Deep Learning Algorithm Optimization and Security Improvement in Hotel Anti-Voyeurism Equipment
摘要
With the rapid development of science and technology, the issue of hotel accommodation security has become increasingly prominent, especially the increased concealment and technicality of peeping devices, which pose a serious threat to travelers’ privacy. However, deep learning algorithms still face multiple challenges in actual deployment, such as low training efficiency, detection accuracy that needs to be improved, and security threats. This paper optimizes the training parameters of deep learning algorithms and enhances their security in order to improve the detection efficiency and accuracy of hotel anti-peeping devices. For the target system, the specific process and methods of security testing are comprehensively planned, the system is scanned for in-depth vulnerabilities, and hacker attacks are simulated to test its defense capabilities. The detection results of the device under different test conditions are recorded, and the effective detection distance of the device is measured in a preset environment. Through multiple tests, the security indicators of the equipment during data transmission are evaluated. Through the design of experiments, this paper verifies the actual effectiveness of the optimized deep learning algorithm in the hotel anti-voyeurism equipment detection task.

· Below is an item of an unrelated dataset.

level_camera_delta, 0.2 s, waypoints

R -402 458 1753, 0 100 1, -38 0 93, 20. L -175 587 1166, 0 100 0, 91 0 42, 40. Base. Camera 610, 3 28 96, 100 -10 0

The hotel anti-voyeurism equipment optimized by the deep learning algorithm has stable detection capabilities at various test locations, and the horizontal detection distance can mostly meet the standard of not less than 5 m. It can cover all corners of common areas of the hotel more comprehensively, and has good detection performance for locations where peeping devices may be hidden, providing a strong guarantee for the privacy and security of hotel venues.